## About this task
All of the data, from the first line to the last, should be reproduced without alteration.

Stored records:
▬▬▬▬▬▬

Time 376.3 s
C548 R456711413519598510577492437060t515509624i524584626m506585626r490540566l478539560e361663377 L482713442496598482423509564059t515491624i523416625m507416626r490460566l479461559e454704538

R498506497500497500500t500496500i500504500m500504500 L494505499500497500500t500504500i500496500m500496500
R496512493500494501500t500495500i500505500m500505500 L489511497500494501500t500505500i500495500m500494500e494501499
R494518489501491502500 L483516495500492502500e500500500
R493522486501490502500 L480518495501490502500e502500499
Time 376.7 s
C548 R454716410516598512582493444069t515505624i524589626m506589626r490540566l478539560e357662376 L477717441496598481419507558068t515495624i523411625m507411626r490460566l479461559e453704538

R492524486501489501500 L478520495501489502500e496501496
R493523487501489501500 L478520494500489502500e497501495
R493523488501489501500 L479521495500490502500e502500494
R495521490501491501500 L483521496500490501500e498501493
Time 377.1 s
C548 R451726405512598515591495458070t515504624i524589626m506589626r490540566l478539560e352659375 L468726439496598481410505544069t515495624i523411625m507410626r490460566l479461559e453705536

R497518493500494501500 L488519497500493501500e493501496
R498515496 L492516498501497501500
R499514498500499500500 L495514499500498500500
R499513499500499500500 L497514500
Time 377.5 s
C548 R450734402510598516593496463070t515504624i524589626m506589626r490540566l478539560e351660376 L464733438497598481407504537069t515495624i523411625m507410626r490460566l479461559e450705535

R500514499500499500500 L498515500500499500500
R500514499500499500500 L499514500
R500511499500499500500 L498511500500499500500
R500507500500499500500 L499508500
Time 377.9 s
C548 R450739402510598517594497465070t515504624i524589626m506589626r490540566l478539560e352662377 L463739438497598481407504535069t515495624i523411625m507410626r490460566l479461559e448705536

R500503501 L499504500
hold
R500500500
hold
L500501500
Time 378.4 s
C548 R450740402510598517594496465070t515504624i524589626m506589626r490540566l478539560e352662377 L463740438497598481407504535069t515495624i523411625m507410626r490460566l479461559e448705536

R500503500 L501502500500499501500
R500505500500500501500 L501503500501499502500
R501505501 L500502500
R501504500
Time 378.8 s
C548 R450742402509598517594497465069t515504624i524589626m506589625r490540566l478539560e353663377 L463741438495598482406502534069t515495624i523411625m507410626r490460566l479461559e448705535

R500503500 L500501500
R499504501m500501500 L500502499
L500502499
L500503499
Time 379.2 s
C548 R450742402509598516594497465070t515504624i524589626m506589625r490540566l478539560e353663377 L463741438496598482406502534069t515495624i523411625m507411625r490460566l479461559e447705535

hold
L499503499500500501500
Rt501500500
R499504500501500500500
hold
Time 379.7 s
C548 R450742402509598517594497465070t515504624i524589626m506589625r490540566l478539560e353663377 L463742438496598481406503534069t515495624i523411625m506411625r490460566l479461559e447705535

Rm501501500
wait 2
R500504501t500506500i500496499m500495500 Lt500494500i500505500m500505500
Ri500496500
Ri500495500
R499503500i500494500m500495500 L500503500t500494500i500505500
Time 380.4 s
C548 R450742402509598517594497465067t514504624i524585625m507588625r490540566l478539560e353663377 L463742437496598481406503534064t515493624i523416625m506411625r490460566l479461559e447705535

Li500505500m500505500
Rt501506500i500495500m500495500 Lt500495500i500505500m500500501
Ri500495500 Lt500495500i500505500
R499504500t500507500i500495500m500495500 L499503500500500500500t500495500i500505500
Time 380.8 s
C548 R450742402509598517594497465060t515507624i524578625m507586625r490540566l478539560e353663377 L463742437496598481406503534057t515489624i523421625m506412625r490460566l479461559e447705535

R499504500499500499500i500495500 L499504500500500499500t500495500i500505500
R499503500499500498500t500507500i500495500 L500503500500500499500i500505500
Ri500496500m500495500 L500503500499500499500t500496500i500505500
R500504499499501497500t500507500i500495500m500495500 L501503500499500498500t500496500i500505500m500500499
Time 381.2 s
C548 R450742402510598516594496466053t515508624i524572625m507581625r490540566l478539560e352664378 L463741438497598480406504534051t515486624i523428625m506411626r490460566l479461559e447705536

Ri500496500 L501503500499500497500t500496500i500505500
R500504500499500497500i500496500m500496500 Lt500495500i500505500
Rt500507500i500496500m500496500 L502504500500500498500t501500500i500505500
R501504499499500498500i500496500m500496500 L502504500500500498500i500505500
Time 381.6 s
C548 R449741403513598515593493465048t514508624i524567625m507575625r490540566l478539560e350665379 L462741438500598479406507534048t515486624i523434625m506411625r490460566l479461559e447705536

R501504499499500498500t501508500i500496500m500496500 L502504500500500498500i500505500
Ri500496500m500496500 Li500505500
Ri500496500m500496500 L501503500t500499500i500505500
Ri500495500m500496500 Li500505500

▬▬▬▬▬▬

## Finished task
Time 376.3 s
C548 R456711413519598510577492437060t515509624i524584626m506585626r490540566l478539560e361663377 L482713442496598482423509564059t515491624i523416625m507416626r490460566l479461559e454704538

R498506497500497500500t500496500i500504500m500504500 L494505499500497500500t500504500i500496500m500496500
R496512493500494501500t500495500i500505500m500505500 L489511497500494501500t500505500i500495500m500494500e494501499
R494518489501491502500 L483516495500492502500e500500500
R493522486501490502500 L480518495501490502500e502500499
Time 376.7 s
C548 R454716410516598512582493444069t515505624i524589626m506589626r490540566l478539560e357662376 L477717441496598481419507558068t515495624i523411625m507411626r490460566l479461559e453704538

R492524486501489501500 L478520495501489502500e496501496
R493523487501489501500 L478520494500489502500e497501495
R493523488501489501500 L479521495500490502500e502500494
R495521490501491501500 L483521496500490501500e498501493
Time 377.1 s
C548 R451726405512598515591495458070t515504624i524589626m506589626r490540566l478539560e352659375 L468726439496598481410505544069t515495624i523411625m507410626r490460566l479461559e453705536

R497518493500494501500 L488519497500493501500e493501496
R498515496 L492516498501497501500
R499514498500499500500 L495514499500498500500
R499513499500499500500 L497514500
Time 377.5 s
C548 R450734402510598516593496463070t515504624i524589626m506589626r490540566l478539560e351660376 L464733438497598481407504537069t515495624i523411625m507410626r490460566l479461559e450705535

R500514499500499500500 L498515500500499500500
R500514499500499500500 L499514500
R500511499500499500500 L498511500500499500500
R500507500500499500500 L499508500
Time 377.9 s
C548 R450739402510598517594497465070t515504624i524589626m506589626r490540566l478539560e352662377 L463739438497598481407504535069t515495624i523411625m507410626r490460566l479461559e448705536

R500503501 L499504500
hold
R500500500
hold
L500501500
Time 378.4 s
C548 R450740402510598517594496465070t515504624i524589626m506589626r490540566l478539560e352662377 L463740438497598481407504535069t515495624i523411625m507410626r490460566l479461559e448705536

R500503500 L501502500500499501500
R500505500500500501500 L501503500501499502500
R501505501 L500502500
R501504500
Time 378.8 s
C548 R450742402509598517594497465069t515504624i524589626m506589625r490540566l478539560e353663377 L463741438495598482406502534069t515495624i523411625m507410626r490460566l479461559e448705535

R500503500 L500501500
R499504501m500501500 L500502499
L500502499
L500503499
Time 379.2 s
C548 R450742402509598516594497465070t515504624i524589626m506589625r490540566l478539560e353663377 L463741438496598482406502534069t515495624i523411625m507411625r490460566l479461559e447705535

hold
L499503499500500501500
Rt501500500
R499504500501500500500
hold
Time 379.7 s
C548 R450742402509598517594497465070t515504624i524589626m506589625r490540566l478539560e353663377 L463742438496598481406503534069t515495624i523411625m506411625r490460566l479461559e447705535

Rm501501500
wait 2
R500504501t500506500i500496499m500495500 Lt500494500i500505500m500505500
Ri500496500
Ri500495500
R499503500i500494500m500495500 L500503500t500494500i500505500
Time 380.4 s
C548 R450742402509598517594497465067t514504624i524585625m507588625r490540566l478539560e353663377 L463742437496598481406503534064t515493624i523416625m506411625r490460566l479461559e447705535

Li500505500m500505500
Rt501506500i500495500m500495500 Lt500495500i500505500m500500501
Ri500495500 Lt500495500i500505500
R499504500t500507500i500495500m500495500 L499503500500500500500t500495500i500505500
Time 380.8 s
C548 R450742402509598517594497465060t515507624i524578625m507586625r490540566l478539560e353663377 L463742437496598481406503534057t515489624i523421625m506412625r490460566l479461559e447705535

R499504500499500499500i500495500 L499504500500500499500t500495500i500505500
R499503500499500498500t500507500i500495500 L500503500500500499500i500505500
Ri500496500m500495500 L500503500499500499500t500496500i500505500
R500504499499501497500t500507500i500495500m500495500 L501503500499500498500t500496500i500505500m500500499
Time 381.2 s
C548 R450742402510598516594496466053t515508624i524572625m507581625r490540566l478539560e352664378 L463741438497598480406504534051t515486624i523428625m506411626r490460566l479461559e447705536

Ri500496500 L501503500499500497500t500496500i500505500
R500504500499500497500i500496500m500496500 Lt500495500i500505500
Rt500507500i500496500m500496500 L502504500500500498500t501500500i500505500
R501504499499500498500i500496500m500496500 L502504500500500498500i500505500
Time 381.6 s
C548 R449741403513598515593493465048t514508624i524567625m507575625r490540566l478539560e350665379 L462741438500598479406507534048t515486624i523434625m506411625r490460566l479461559e447705536

R501504499499500498500t501508500i500496500m500496500 L502504500500500498500i500505500
Ri500496500m500496500 Li500505500
Ri500496500m500496500 L501503500t500499500i500505500
Ri500495500m500496500 Li500505500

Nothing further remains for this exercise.